Time Limit : 3000/3000ms (Java/Other)   Memory Limit : 65535/65536K (Java/Other)
Total Submission(s) : 34   Accepted Submission(s) : 8

Problem Description

Let Str be a long string and s1,s2,...,sm——collection of short string(s). Let us say that the collection filters Str iff Str can be covered with the string from the collection. Certainly, substrings corresponding to the different positions of the string may intersect or even cover each other. More formally: denote by |Str| the length of Str, let symbols of Str be numbered from 1 to |Str|. Then for each position i in Str there exist pair of indices l, r (1 <= l <= i <= r <= |Str|) such that the substring Str[l ... r] equals one of the elements s1,s2,...,sm of the collection.
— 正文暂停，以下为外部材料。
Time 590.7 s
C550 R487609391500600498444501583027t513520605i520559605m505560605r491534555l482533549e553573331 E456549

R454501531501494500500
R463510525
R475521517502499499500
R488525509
Now you are asked to calculate the number of different string of length n filtered by the collection {si}.
As the answer may appear very large, so output it modulo 10007.
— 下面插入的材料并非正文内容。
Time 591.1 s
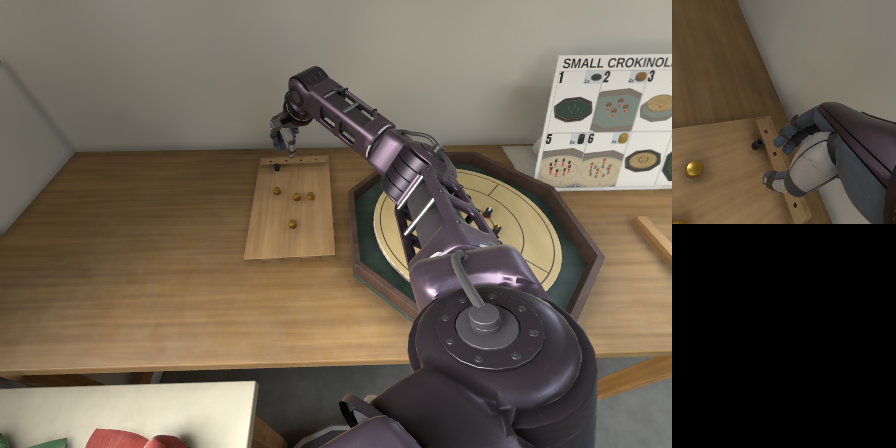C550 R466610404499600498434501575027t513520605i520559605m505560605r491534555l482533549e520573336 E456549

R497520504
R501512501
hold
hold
For example, a collection of {"cat","tact"} can create 2 strings with length 6 like "catcat" or "catact", and no more.

Input

First line contains two integer numbers n and m (1 <= 1000,1<=m<=10) — the length of the defined string and the number of string(s) in the collection correspondently.

Next m lines contain the collection string si, one per line. Each si is a nonempty string of length not greater than 10. The collection may contain identical strings. All the strings consist of lowercase letters only.

Output

Output should contain a single integer — the number of strings filtered by the collection modulo 10007.

Sample Input

2 1
a
6 2
cat tact

Sample Output

1
2


题目分析:

题意是让你构造一个长度为n的串,使得这个串中的每个字母都属于至少一个子串(即在这个子串中)。首先很明确的是,这个串中不可能有除了给定单词中出现的字母外的字母。考虑到这类构造串的问题大部分和AC自动机有关,于是可以从AC自动机的角度思考。

将给定的m个串插入字典树,然后建立自动机,自动机中每个节点保存以这个节点i为一个串的终点时串的最长长度lens[i]。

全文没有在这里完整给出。